С тем же, если не большим (что не значит полным!), основанием это замечание можно отнести к феномену, обратному польской русофобии. Это и есть та гипотеза, проверке которой посвящена данная статья. Полонофобия в имперской России будет рассмотрена как управляемый и направляемый процесс, но не самодовлеющее порождение массового сознания/подсознания. Она, как видится мне, не столько питала стихийной энергией ненависти русский национализм, сколько целенаправленно конструировалась более или менее националистически ориентированными деятелями. Мерой ее динамики предлагается считать степень чувствительности культивируемых на известный момент стереотипов поляка к социальным и политическим проблемам общеимперского масштаба.

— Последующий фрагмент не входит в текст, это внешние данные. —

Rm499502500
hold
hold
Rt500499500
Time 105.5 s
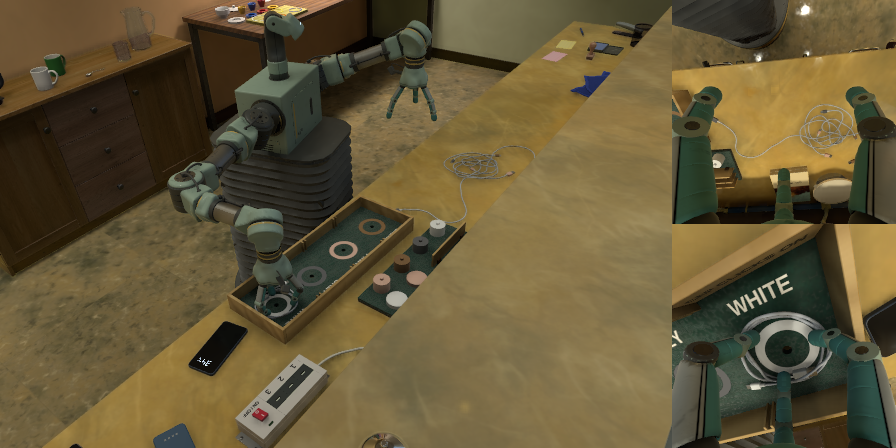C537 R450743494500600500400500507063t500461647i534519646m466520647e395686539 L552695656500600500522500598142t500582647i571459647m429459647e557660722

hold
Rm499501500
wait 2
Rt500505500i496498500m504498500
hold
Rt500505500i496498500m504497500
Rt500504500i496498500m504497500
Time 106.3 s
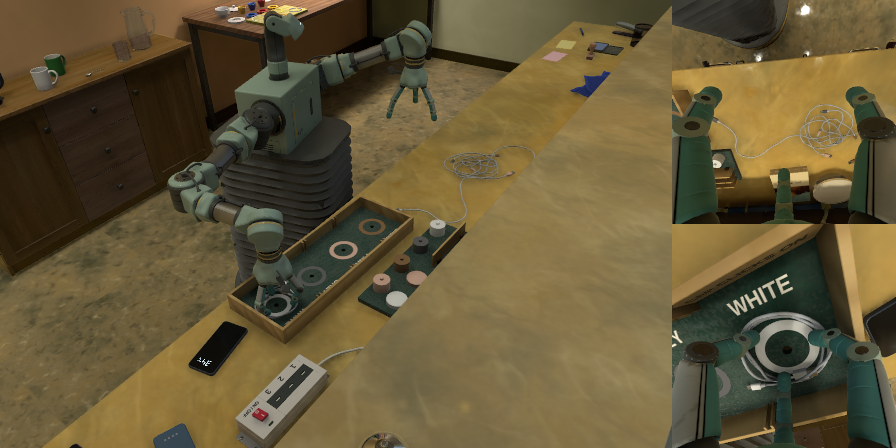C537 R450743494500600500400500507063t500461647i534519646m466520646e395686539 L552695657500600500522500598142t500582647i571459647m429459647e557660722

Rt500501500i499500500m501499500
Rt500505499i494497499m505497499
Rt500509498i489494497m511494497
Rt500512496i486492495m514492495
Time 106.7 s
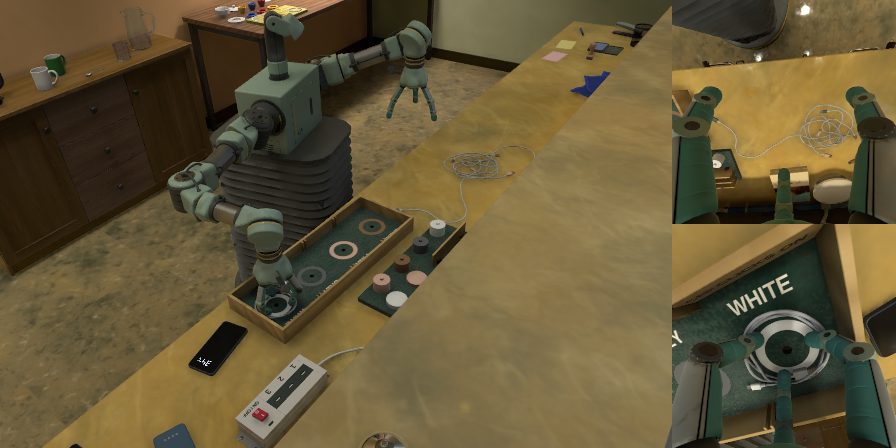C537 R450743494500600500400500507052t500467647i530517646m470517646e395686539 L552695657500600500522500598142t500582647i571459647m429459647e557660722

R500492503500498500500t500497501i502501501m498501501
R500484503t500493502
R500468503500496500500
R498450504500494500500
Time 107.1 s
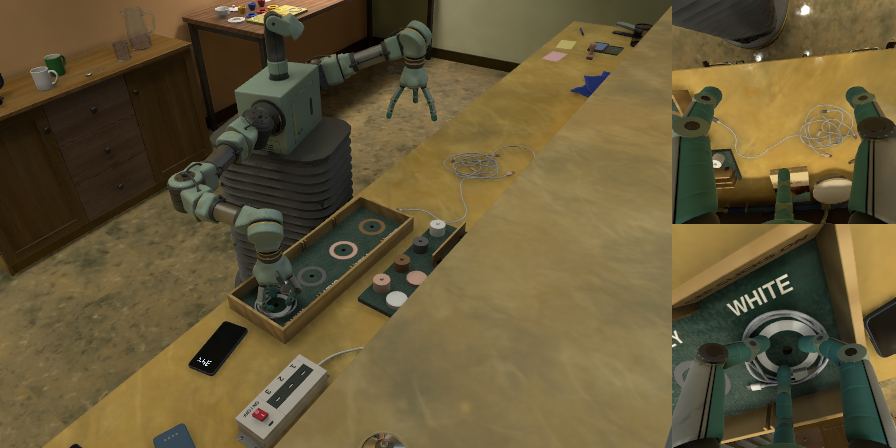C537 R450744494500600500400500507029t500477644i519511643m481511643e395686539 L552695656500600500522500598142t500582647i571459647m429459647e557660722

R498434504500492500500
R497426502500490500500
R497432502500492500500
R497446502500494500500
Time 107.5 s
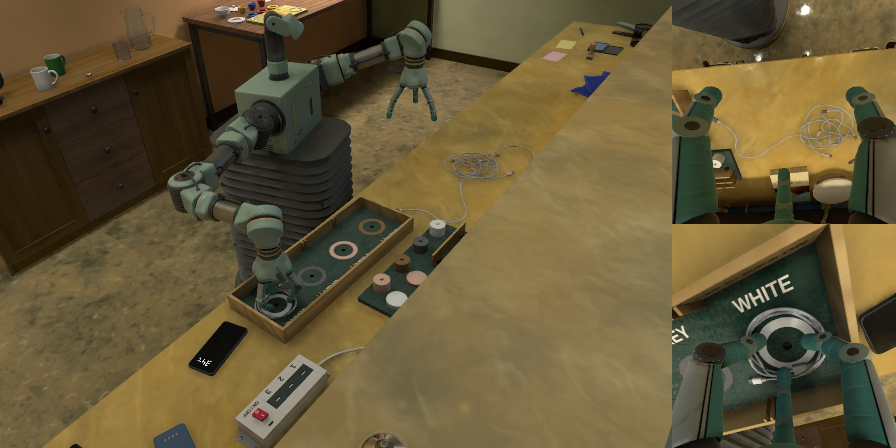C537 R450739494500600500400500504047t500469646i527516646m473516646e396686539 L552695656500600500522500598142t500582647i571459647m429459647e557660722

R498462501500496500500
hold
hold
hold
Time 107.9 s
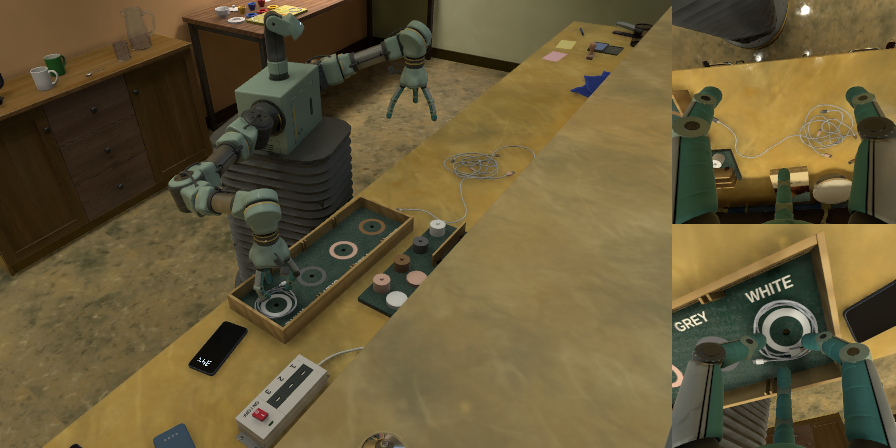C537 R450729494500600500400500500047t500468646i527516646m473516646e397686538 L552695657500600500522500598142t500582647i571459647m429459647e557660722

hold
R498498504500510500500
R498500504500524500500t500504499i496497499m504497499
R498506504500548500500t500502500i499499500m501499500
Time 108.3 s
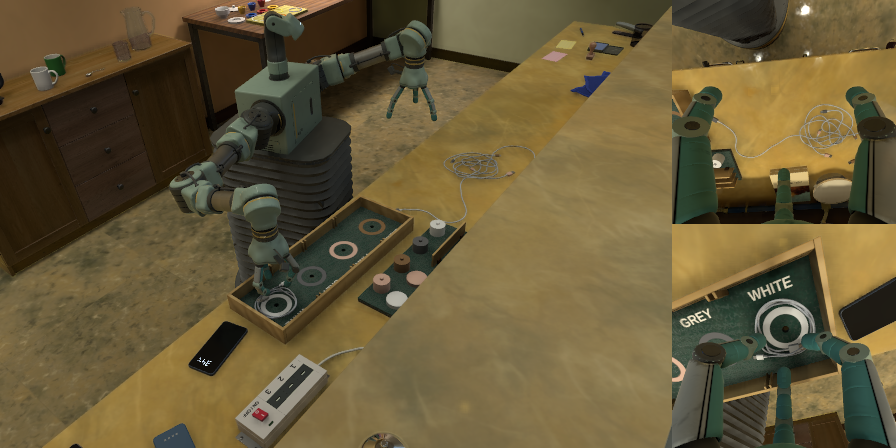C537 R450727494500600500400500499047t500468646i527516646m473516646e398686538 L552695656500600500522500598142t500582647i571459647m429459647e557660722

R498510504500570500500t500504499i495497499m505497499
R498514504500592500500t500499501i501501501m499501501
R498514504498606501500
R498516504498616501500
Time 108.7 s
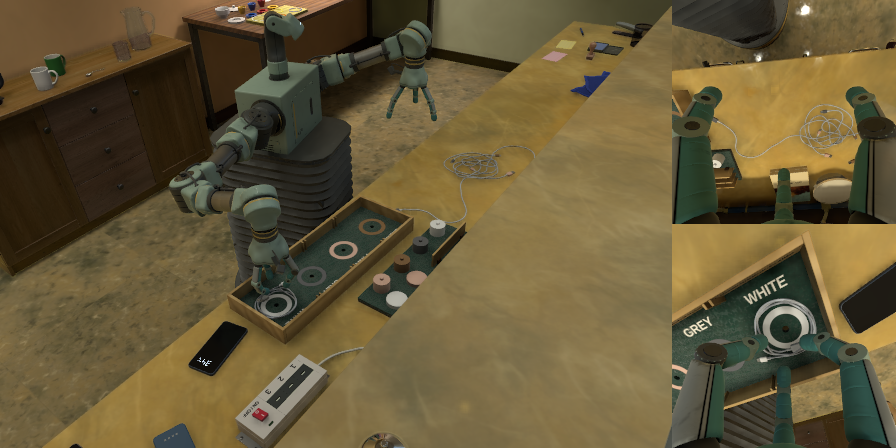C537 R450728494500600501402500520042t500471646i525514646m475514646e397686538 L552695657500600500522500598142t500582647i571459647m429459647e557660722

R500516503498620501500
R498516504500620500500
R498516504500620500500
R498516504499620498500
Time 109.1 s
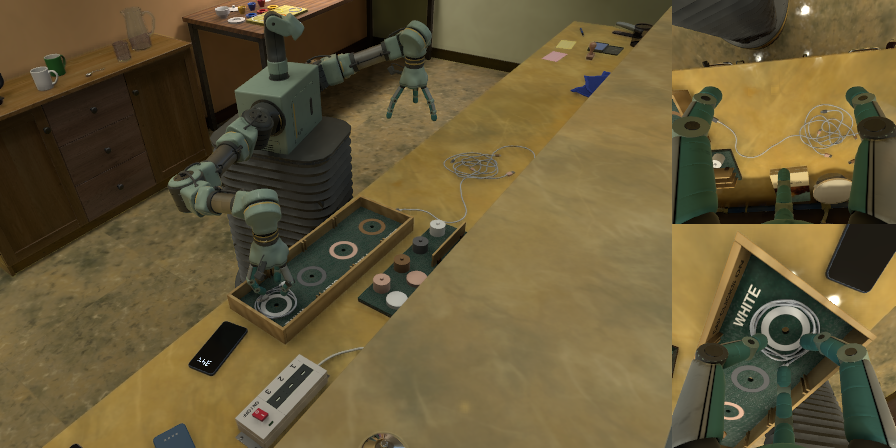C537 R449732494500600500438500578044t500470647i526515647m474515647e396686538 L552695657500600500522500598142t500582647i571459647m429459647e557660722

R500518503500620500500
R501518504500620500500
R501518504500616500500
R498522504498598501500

Ниже будет освещен лишь один из аспектов подобной стратегии полонофобии - манипулирование стереотипами Польши и поляка в деятельности бюрократов и публицистов, чьей ближайшей задачей было придание имперской власти в зоне русско-польского этнокультурного фронтира более современного национального обличья, утверждение ее русскости. Я вполне осознаю, что предлагаемый ракурс анализа довольно узок и тематически и географически. Как бы то ни было, именно этот угол зрения дает возможность уловить движение столь эфемерной материи, какой были и являются этностереотипы, избегая интуитивных генерализаций и опираясь на привычные для историка первичные эмпирические источники.